Duman went on to show that all the other classes of antidepressants, as well as electroconvulsive therapy (ECT), stimulate the birth of new hippocampal cells by increasing levels of BDNF. In other studies, Gage and Carl Cotman of the University of California in Irvine, showed that even physical exercise - known to improve depressive symptoms in humans - could induce neurogenesis. Duman's group even found that it took three to four weeks for Prozac to eliminate symptoms of despair in depressed mice - precisely the time it takes the drug to induce neurogenesis.
Although neurogenesis is at the heart of Prozac's action, the drug's effect on serotonin levels is still the vital first step. Raising serotonin ups the levels of a protein known as CREB inside nerve cells, which in turn increases BDNF levels, eventually giving rise to neurogenesis.
Armed with this knowledge, Duman and other scientists realised that there might be many more effective ways to treat depression, by directly influencing the chemical cascades inside the cell rather than by manipulating neurotransmitters in the synapse. These more direct methods should be faster-acting with fewer side effects and, the researchers hope, should bring relief to the millions of patients who do not respond to
existing treatments. "If we can target some of these intracellular sites," Duman says, "I think it has the promise of being much more effective."

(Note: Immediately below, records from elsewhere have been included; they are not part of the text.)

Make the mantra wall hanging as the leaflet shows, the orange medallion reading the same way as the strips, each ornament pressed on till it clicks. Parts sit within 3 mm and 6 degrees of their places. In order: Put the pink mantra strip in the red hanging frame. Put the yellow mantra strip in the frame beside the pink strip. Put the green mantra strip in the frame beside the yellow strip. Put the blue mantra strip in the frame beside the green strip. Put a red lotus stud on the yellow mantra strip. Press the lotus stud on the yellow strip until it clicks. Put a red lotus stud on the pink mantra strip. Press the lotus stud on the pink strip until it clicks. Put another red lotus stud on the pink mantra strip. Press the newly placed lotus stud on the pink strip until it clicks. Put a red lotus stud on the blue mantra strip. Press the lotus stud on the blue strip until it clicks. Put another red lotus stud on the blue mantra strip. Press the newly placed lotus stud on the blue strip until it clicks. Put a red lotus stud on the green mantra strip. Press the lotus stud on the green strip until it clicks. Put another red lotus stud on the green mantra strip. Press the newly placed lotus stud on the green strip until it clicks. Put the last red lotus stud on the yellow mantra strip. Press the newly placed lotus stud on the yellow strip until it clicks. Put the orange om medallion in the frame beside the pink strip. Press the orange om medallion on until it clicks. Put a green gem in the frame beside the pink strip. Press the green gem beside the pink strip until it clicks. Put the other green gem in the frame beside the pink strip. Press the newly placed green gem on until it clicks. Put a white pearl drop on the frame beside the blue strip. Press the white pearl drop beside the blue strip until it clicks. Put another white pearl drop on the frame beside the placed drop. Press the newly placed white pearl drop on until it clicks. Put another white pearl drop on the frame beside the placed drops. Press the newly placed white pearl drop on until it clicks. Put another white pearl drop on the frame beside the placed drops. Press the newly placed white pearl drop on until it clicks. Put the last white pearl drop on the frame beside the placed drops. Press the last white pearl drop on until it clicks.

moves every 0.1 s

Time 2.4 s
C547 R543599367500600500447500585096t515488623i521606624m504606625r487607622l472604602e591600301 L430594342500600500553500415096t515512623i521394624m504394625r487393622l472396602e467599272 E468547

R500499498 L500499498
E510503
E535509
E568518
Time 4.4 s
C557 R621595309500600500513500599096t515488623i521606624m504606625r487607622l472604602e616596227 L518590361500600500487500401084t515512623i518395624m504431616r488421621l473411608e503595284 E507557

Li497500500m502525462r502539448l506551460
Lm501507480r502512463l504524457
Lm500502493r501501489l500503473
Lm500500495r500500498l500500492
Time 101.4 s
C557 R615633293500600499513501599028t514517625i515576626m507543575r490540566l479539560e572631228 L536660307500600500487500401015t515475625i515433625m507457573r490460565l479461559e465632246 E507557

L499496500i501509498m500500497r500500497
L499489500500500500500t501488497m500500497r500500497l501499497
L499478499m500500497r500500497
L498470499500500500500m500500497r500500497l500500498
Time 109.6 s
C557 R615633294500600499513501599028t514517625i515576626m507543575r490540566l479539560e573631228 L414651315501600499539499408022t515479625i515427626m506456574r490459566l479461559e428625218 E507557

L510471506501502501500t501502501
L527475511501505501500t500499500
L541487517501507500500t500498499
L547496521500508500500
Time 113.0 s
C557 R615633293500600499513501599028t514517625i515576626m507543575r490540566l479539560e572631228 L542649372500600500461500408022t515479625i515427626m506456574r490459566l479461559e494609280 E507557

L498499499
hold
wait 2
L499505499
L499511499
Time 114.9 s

In fact, Duman and his colleagues have already shown they can completely reverse the behavioural effects of depression in rats in just three days with a single infusion of BDNF into their brains. Direct injections into the human brain are hardly practical, but there are drugs that can raise CREB and BDNF levels, known as phosphodiesterase inhibitors. One company, Memory Pharmaceuticals in Montvale, New Jersey, is about to start phase I clinical trials of one of these drugs in depressed patients. Originally designed to enhance memory in conditions like Alzheimer's disease, the drugs have already been found to have antidepressant effects in laboratory animals.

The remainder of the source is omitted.